It’s the announcement the Alaskan salmon industry has long feared: The FDA this morning approved an application for genetically engineered salmon, declaring the product as safe to eat as natural salmon. Critics, including Alaska’s congressional delegation, are considering their next steps.
It’s primarily an Atlantic salmon, but it has genes from a Chinook and a bottom-dweller to make it grow extra fast on less food. It’s called AquAdvantage, and it’s the first genetically altered animal approved for human consumption in the United States. Alaska’s industry and congressional delegation call it “frankenfish.” Sen. Lisa Murkowski says she’s livid the FDA calls it food.
“It’s not going to be served at my dinner table, ever,” she said. “And boy oh boy, I’m going to do everything that I can to make sure that restaurants don’t serve it, that stores don’t have it sold in their store.”
Murkowski, Sen. Dan Sullivan and Congressman Don Young say they will try to pass a bill requiring a label on AquAdvantage, identifying it as genetically engineered. Farm-state lawmakers, though, have fiercely opposed any such a labeling requirement, fearing the next step would be mandatory labeling of genetically engineered crops. The FDA has issued guidance for optional labeling of the new fish. Murkowski scoffs.
“You think that the aquAdvantage people are going to … volunteer to put a label on that says ‘this is fake, this is genetically engineered, this is a Frankenfish’?” she said. “No they’re not going to.”

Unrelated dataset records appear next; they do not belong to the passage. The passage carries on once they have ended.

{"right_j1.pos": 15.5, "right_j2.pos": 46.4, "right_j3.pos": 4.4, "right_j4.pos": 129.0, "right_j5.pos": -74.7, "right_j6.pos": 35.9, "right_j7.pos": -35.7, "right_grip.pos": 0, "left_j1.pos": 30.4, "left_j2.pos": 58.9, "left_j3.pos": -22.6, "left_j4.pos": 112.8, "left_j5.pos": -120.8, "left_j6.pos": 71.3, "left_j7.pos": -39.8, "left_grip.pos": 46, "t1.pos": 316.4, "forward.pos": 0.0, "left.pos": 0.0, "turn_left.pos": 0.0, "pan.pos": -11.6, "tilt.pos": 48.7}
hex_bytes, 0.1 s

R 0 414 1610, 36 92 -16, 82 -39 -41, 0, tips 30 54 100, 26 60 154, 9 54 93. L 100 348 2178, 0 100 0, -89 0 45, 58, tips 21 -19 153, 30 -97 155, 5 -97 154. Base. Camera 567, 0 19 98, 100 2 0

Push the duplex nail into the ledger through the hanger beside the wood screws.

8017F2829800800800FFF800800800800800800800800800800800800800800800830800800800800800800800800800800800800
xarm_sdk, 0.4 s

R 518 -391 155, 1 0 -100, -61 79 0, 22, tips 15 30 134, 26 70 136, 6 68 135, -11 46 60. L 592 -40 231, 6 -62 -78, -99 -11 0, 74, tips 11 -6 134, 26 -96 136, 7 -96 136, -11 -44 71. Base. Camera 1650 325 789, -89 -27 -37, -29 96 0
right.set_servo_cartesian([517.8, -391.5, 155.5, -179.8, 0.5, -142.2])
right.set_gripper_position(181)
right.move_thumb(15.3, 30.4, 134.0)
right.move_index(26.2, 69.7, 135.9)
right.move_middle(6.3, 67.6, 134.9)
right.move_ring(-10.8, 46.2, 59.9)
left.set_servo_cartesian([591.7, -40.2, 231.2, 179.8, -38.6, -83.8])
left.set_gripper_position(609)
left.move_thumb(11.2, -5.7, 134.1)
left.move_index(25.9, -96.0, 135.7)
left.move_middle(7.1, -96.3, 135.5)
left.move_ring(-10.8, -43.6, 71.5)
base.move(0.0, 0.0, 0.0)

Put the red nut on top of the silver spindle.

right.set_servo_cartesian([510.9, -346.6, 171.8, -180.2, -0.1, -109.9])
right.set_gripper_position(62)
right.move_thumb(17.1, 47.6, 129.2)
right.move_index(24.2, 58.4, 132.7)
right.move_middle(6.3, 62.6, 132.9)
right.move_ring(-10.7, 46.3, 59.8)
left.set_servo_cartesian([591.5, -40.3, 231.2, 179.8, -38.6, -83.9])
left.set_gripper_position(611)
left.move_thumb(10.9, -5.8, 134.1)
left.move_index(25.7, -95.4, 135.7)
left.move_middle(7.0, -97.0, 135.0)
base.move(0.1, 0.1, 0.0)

The company, Massachusetts-based AquaBounty Technologies, declined an interview request. It plans to produce the altered eggs on Prince Edward Island, Canada, and raise them in Panama, in covered, land-based tanks. The FDA has so far restricted them to those locations. But in a written statement reacting to the news, the company suggested it hopes the fish will eventually be produced in the U.S., too.
“The U.S. currently imports over 90% of all the seafood, and more specifically over 95% of the Atlantic salmon, it consumes,” the company said. “AquAdvantage Salmon will offer the opportunity for an economically viable domestic aquaculture industry while providing consumers a fresh and delicious product.”
The company insists its fish will never see ocean and, in any case, are incapable of reproduction. Opponents in Alaska, though, say the fish could escape and damage wild stocks.
The critics have an ally in national environmental groups.
“We will continue both educating consumers as well as restaurants and grocery retailers,” says Dana Perls, food and technology campaigner for Friends of the Earth. The group has worked for years to get consumers and businesses to reject AquAdvantage.
“Already there’s more than 60 grocery store chains including Safeway and Kroger, Target, Trader Joe’s, Whole Foods,.that have already said they will not sell the GMO salmon, regardless of the FDA approval.”
She says Friends of the Earth will call on the Obama Administration to rescind the decision and will also challenge the process the FDA used.
In an email, AquaBounty said it’s too early to discuss how fish will appear on the market. Since farmed salmon grabbed substantial market share in the 1990s, Alaska has spent millions to pitch its salmon as wild and healthy. Alexa Tonkovich, executive director of the Alaska Seafood Marketing Institute, says ASMI can draw on that experience to meet the challenge of engineered fish, too.
“ASMI will just continue to promote wild natural and sustainable seafood and continue to try to differentiate ourselves in the market place,” she said.
One thing ASMI won’t do, she says, is bash the new fish. Tonkovich says their policy is not to speak ill of the competition.